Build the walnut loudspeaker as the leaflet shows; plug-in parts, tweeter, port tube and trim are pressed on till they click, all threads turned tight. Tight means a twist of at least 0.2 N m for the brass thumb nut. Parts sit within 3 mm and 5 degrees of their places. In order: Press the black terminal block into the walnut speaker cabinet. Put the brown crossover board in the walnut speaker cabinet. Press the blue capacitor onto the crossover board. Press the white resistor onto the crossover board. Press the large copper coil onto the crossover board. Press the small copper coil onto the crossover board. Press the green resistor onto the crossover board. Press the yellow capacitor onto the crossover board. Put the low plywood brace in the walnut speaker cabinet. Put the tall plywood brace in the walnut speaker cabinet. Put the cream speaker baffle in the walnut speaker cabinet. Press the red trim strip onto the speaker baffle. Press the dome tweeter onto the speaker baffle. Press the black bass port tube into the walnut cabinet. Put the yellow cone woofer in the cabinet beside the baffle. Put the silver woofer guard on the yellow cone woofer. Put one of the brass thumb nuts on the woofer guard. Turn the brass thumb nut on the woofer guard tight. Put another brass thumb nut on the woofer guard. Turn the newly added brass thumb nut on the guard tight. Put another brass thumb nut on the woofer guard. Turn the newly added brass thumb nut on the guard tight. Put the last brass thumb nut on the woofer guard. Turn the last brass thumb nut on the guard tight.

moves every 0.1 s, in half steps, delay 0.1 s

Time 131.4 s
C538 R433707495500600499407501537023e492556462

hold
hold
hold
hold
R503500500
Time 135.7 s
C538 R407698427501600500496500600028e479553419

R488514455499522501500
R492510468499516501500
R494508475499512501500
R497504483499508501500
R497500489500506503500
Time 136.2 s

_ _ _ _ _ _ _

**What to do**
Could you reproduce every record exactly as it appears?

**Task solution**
Build the walnut loudspeaker as the leaflet shows; plug-in parts, tweeter, port tube and trim are pressed on till they click, all threads turned tight. Tight means a twist of at least 0.2 N m for the brass thumb nut. Parts sit within 3 mm and 5 degrees of their places. In order: Press the black terminal block into the walnut speaker cabinet. Put the brown crossover board in the walnut speaker cabinet. Press the blue capacitor onto the crossover board. Press the white resistor onto the crossover board. Press the large copper coil onto the crossover board. Press the small copper coil onto the crossover board. Press the green resistor onto the crossover board. Press the yellow capacitor onto the crossover board. Put the low plywood brace in the walnut speaker cabinet. Put the tall plywood brace in the walnut speaker cabinet. Put the cream speaker baffle in the walnut speaker cabinet. Press the red trim strip onto the speaker baffle. Press the dome tweeter onto the speaker baffle. Press the black bass port tube into the walnut cabinet. Put the yellow cone woofer in the cabinet beside the baffle. Put the silver woofer guard on the yellow cone woofer. Put one of the brass thumb nuts on the woofer guard. Turn the brass thumb nut on the woofer guard tight. Put another brass thumb nut on the woofer guard. Turn the newly added brass thumb nut on the guard tight. Put another brass thumb nut on the woofer guard. Turn the newly added brass thumb nut on the guard tight. Put the last brass thumb nut on the woofer guard. Turn the last brass thumb nut on the guard tight.

moves every 0.1 s, in half steps, delay 0.1 s

Time 131.4 s
C538 R433707495500600499407501537023e492556462

hold
hold
hold
hold
R503500500
Time 135.7 s
C538 R407698427501600500496500600028e479553419

R488514455499522501500
R492510468499516501500
R494508475499512501500
R497504483499508501500
R497500489500506503500
Time 136.2 s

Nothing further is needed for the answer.